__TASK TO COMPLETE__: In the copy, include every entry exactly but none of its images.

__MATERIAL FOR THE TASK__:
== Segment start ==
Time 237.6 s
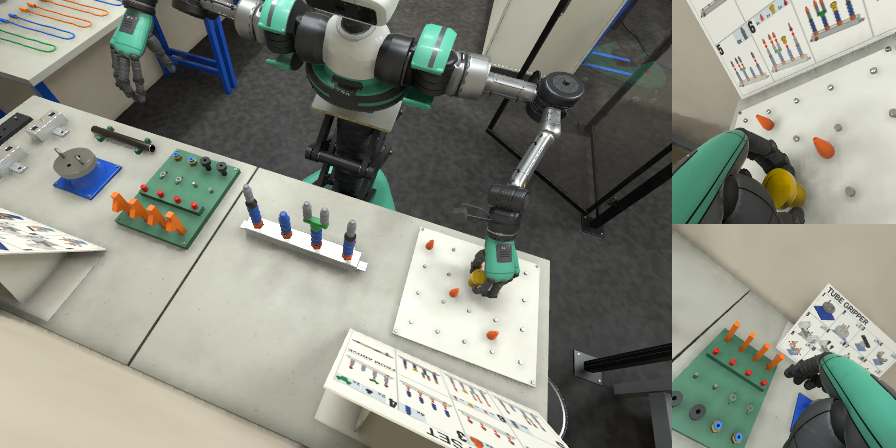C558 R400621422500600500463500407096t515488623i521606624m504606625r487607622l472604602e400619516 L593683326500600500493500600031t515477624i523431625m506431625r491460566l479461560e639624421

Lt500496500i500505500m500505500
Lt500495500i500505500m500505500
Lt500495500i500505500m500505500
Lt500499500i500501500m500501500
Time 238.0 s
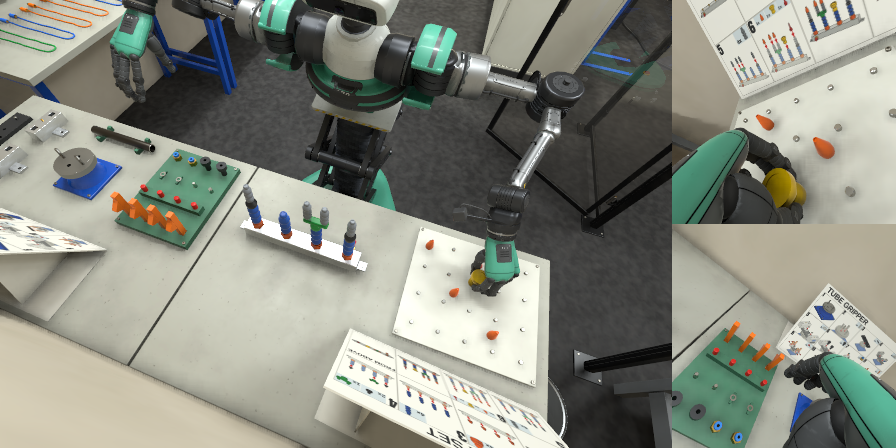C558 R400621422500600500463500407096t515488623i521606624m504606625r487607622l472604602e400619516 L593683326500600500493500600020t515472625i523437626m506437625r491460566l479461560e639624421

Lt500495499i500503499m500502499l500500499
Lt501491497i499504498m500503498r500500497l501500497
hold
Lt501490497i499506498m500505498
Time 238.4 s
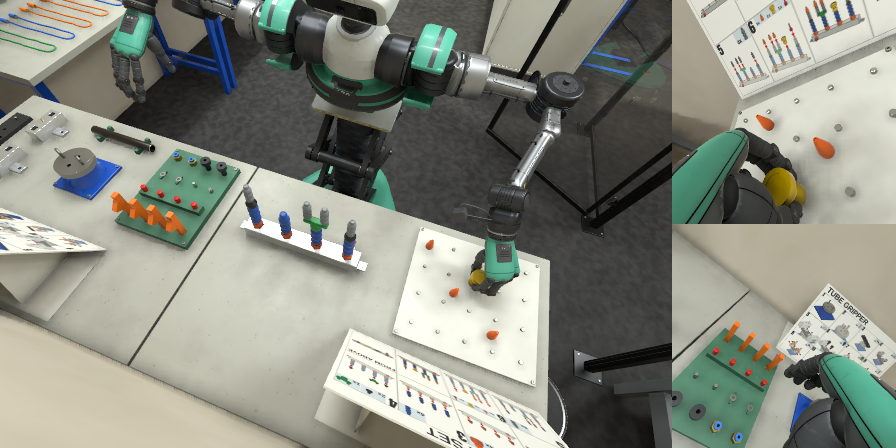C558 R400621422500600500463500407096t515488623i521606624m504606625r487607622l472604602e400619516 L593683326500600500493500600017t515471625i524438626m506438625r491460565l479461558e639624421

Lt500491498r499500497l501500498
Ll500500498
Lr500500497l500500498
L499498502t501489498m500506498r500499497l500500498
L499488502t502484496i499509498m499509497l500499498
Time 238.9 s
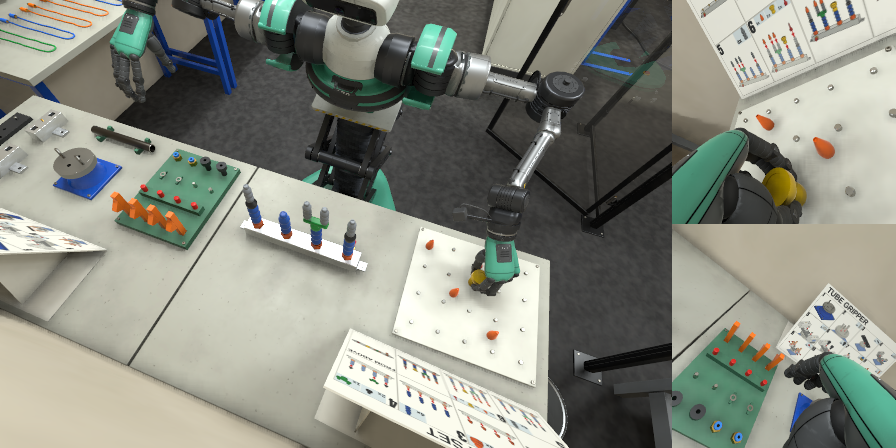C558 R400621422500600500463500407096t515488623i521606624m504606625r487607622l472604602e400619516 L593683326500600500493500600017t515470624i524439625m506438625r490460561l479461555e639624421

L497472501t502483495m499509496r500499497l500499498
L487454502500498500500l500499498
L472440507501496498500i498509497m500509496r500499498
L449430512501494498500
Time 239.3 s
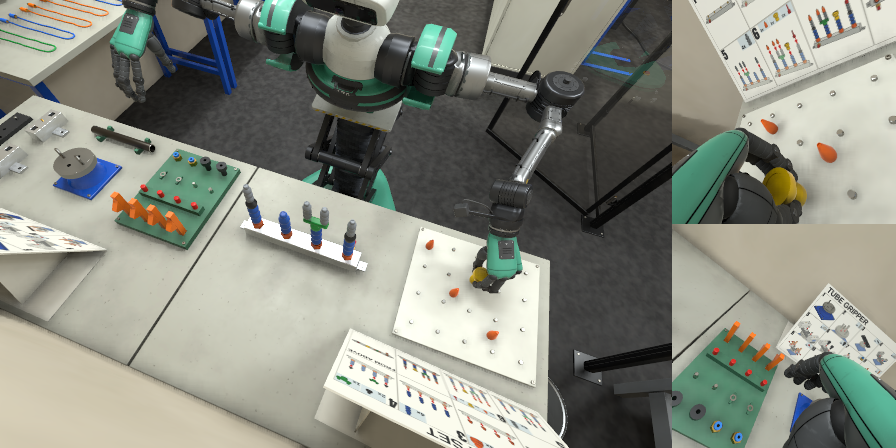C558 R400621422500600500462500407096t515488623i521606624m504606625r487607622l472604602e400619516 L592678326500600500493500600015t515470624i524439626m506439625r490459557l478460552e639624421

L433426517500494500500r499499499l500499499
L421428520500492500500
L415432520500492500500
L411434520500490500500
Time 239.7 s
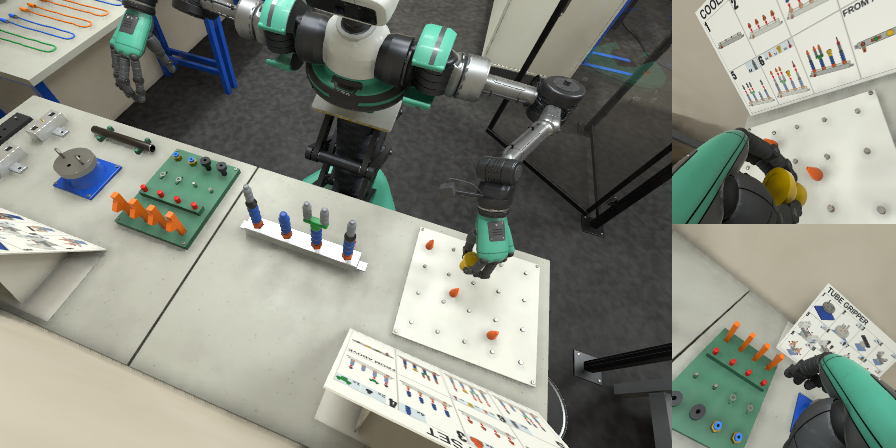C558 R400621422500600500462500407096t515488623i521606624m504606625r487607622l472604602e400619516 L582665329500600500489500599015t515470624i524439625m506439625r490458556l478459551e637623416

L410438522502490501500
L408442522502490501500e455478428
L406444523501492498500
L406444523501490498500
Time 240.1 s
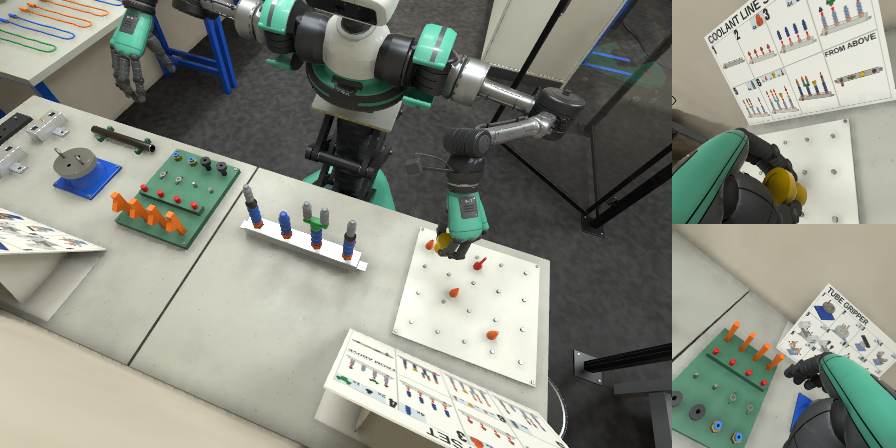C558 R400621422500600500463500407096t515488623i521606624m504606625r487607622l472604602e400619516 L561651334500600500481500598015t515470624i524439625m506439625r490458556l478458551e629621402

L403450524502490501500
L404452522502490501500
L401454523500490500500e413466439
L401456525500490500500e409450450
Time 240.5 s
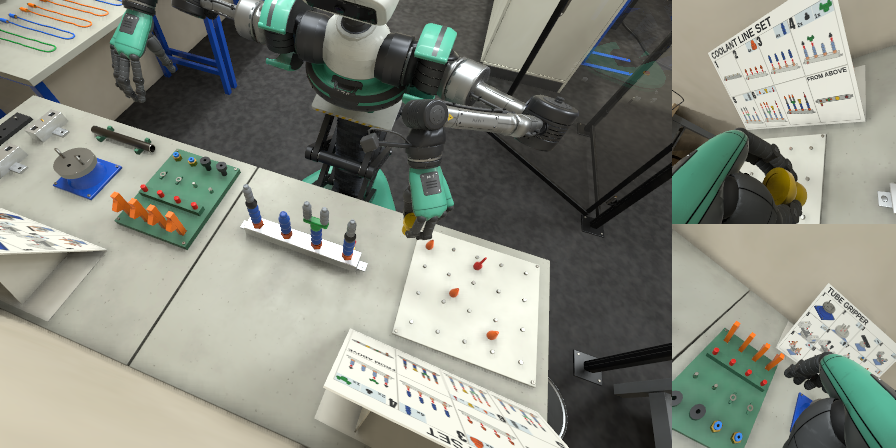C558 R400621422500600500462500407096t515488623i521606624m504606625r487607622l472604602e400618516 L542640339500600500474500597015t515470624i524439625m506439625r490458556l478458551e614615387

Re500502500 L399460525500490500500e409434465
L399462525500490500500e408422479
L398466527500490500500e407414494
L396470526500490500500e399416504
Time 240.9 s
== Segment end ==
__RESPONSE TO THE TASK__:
Time 237.6 s
C558 R400621422500600500463500407096t515488623i521606624m504606625r487607622l472604602e400619516 L593683326500600500493500600031t515477624i523431625m506431625r491460566l479461560e639624421

Lt500496500i500505500m500505500
Lt500495500i500505500m500505500
Lt500495500i500505500m500505500
Lt500499500i500501500m500501500
Time 238.0 s
C558 R400621422500600500463500407096t515488623i521606624m504606625r487607622l472604602e400619516 L593683326500600500493500600020t515472625i523437626m506437625r491460566l479461560e639624421

Lt500495499i500503499m500502499l500500499
Lt501491497i499504498m500503498r500500497l501500497
hold
Lt501490497i499506498m500505498
Time 238.4 s
C558 R400621422500600500463500407096t515488623i521606624m504606625r487607622l472604602e400619516 L593683326500600500493500600017t515471625i524438626m506438625r491460565l479461558e639624421

Lt500491498r499500497l501500498
Ll500500498
Lr500500497l500500498
L499498502t501489498m500506498r500499497l500500498
L499488502t502484496i499509498m499509497l500499498
Time 238.9 s
C558 R400621422500600500463500407096t515488623i521606624m504606625r487607622l472604602e400619516 L593683326500600500493500600017t515470624i524439625m506438625r490460561l479461555e639624421

L497472501t502483495m499509496r500499497l500499498
L487454502500498500500l500499498
L472440507501496498500i498509497m500509496r500499498
L449430512501494498500
Time 239.3 s
C558 R400621422500600500462500407096t515488623i521606624m504606625r487607622l472604602e400619516 L592678326500600500493500600015t515470624i524439626m506439625r490459557l478460552e639624421

L433426517500494500500r499499499l500499499
L421428520500492500500
L415432520500492500500
L411434520500490500500
Time 239.7 s
C558 R400621422500600500462500407096t515488623i521606624m504606625r487607622l472604602e400619516 L582665329500600500489500599015t515470624i524439625m506439625r490458556l478459551e637623416

L410438522502490501500
L408442522502490501500e455478428
L406444523501492498500
L406444523501490498500
Time 240.1 s
C558 R400621422500600500463500407096t515488623i521606624m504606625r487607622l472604602e400619516 L561651334500600500481500598015t515470624i524439625m506439625r490458556l478458551e629621402

L403450524502490501500
L404452522502490501500
L401454523500490500500e413466439
L401456525500490500500e409450450
Time 240.5 s
C558 R400621422500600500462500407096t515488623i521606624m504606625r487607622l472604602e400618516 L542640339500600500474500597015t515470624i524439625m506439625r490458556l478458551e614615387

Re500502500 L399460525500490500500e409434465
L399462525500490500500e408422479
L398466527500490500500e407414494
L396470526500490500500e399416504
Time 240.9 s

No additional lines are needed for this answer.